第33話 好きな理由

 いよいよチャイーに入ったものの、今日は雨のため宿で雨宿りをしていた。ヨミとファルは自室にこもって出てこない。談話室は私とリダの二人きりだった。

 私はリダを横目で見る。上品なしぐさで本を読んでいる。リダは情熱的な人だけれど、こうして見てると本当にお姫さまみたいで女らしい。ヨミはリダをどう思っているのだろう。そして、リダはヨミをどう思っているのだろう。私がリダを凝視していたら、リダは私の視線に気づき、首を傾げた。


「レイン、私に何かついてます?」

「あ、ううん。たださ、リダってヨミのどこが好きなのかなあって……」


 思ったことを口にしてしまう性格は、いまだ健在だ。私は言った後に後悔した。リダは私を見て目をしばたたかせていたけれど、次には優しく笑って口を開く。


「そうですね、強いところ、でしょうか」

「強い……?」

「ええ、『心の強さ』に、惹かれました」


 リダの顔は、恋する乙女のそれだ。強い心、か。確かにヨミはとても強い心を持っていると思う。

 それでも、それだけで好きになるものなのだろうか。リダを見れば、少し恥ずかしそうに笑っていた。何だか羨ましいと思ってしまう。


「私がヨミさまを知ったのは、霊たちに教えてもらってからです。レイン、あなたたちと出会う数か月前のことです。私は霊たちからヨミさまのことを聞いていたので、初めて会った時も、一目でこの方がヨミさまなんだとわかりましたのよ」


 ふふ、と笑うリダは、やはり恋をする乙女の顔だ。なんて優しく笑うのだろうか。リダたちシャーマンは、霊を媒介していろいろな情報を得るのだと聞いたけれど、ヨミの情報もそれで知ったのか。


「リダの力って、どんなものなの?」

「私の力は物を浮かせる力と、見る力ですの。お兄さまがよくレインの心を読みますわよね。あれは、霊を通して『見ている』んですのよ」


 リダの顔は柔らかく笑っていた。ファルのことを話すリダは、いつも優しい顔をしている。本当に仲のいい兄妹なんだなあ、と羨ましくなる。そんな私をよそに、リダが続けた。


「見るというのは、詳しく言うと、霊の持っている情報や、物ならば触れれば残留思念が見えますわ。

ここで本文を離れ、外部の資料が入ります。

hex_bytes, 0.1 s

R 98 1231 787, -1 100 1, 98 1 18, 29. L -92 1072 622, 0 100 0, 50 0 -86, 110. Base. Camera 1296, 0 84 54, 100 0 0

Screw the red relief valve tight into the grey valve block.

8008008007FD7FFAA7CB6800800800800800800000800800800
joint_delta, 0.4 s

そして人ならば――」


 リダが私の頬に手を置く。


「人ならば、さわれば心が読めますの」


 リダの言葉に、とっさにリダの手をはね除けていた。どくどくと心臓が妙に脈を速める。息をすることすら忘れている。

 しばらくして私は我に返り、リダの手をはね除けたことを謝る。


「ごめんなさい、リダ。びっくりしてしまって……」

「いえ。驚かせた私が悪いですから。それに、人の心は簡単には読めませんわ。相手が無防備か、よっぽど心を許していない限りには」


 リダは微かに笑って見せる。瞳は悲しい色に染まっていた。私はこの目を知っている。自分を嫌う、目だ。

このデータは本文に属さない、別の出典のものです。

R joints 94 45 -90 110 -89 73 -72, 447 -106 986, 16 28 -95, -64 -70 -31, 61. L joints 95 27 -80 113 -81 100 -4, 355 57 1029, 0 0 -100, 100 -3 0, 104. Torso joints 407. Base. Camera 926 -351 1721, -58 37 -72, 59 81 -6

 かつてヨミが、不老不死だった頃、自分を嫌っていた時と、同じ目。


「私はリダを嫌いにはならないよ」

「え?」


 気づいたら言葉が出ていた。例えリダが私の心を見たとしても、それで私がリダを嫌いにはなるはずがない。なれるはずがない。


「だってリダは、優しいし明るいし。心を見られるって言われても、私がリダを見る目が変わるわけないじゃない」


 私の言葉に、リダは脱力したようにソファの背もたれに寄りかかった。ぎし、ソファが軋む。


「レインって、案外肝が座っているのですね」

「ヨミのお墨付きだよ」


 二人、顔を見合わせて笑い合う。なんだろう、前よりずっと、リダと仲良くなれた気がする。もっとリダのことを知りたいと思った。リダの好きなもの、大切な人、兄弟。

 兄弟といえば。


「そういえば、ファルも同じ能力を使えるの?」

「……まあ、使えることは使えますけれど、前にも言った通り、お兄さまは、呪術の能力に長けていますの」


 私は何気なく訊いたのに、リダの顔は少しだけ険しくなっていた。

 ファルは、リダとは違う能力を持っているのか。呪術というと、呪いの力のこと……だよね。

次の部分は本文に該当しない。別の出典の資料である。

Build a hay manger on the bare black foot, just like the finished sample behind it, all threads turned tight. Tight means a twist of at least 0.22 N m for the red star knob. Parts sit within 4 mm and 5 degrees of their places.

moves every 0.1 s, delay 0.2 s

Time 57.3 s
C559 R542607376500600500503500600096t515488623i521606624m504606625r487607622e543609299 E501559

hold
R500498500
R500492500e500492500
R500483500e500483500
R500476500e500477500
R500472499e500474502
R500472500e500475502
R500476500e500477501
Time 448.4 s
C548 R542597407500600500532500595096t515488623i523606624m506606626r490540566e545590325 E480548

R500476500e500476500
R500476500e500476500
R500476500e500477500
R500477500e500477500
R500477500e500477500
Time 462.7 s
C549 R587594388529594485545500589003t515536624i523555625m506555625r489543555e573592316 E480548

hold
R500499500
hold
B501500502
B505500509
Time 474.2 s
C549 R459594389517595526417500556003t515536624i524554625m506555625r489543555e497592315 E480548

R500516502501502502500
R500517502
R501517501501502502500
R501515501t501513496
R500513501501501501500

「お兄さまが呪詛返しに特化しているのは、前に見ましたわよね。それはつまり、裏を返すと、呪術に特化しているということも……」


 リダはここで間をためた。なんだろう、何かに気づいたような、そんな顔だ。


「リダ?」

「あ。はい。でも、お兄さまは『見る』力を伸ばそうと、最近はそればかり磨いていましたわ。私の呪いを知ってからは、ずっと」


 リダの声が震えていた。私はまた要らぬことを訊いてしまったと後悔した。私は思ったことを口にしてしまう性格なのだ。治そうとしているのだけれど、なかなかうまくいかない。


「そうなんだ。ファルは本当にリダが大好きなんだね」


 私の言葉にリダは小さく頷くだけだった。


「大好きといえば。レインは、ヨミさまが好きなんですの?」

「へ?」


 いきなりふられた話題に、私は面食らって言葉を失う。好きかって聞かれたら、そりゃ好きだけれども。それでも素直に好きだなんて言えなかった。私はへそ曲がりなのだろうか。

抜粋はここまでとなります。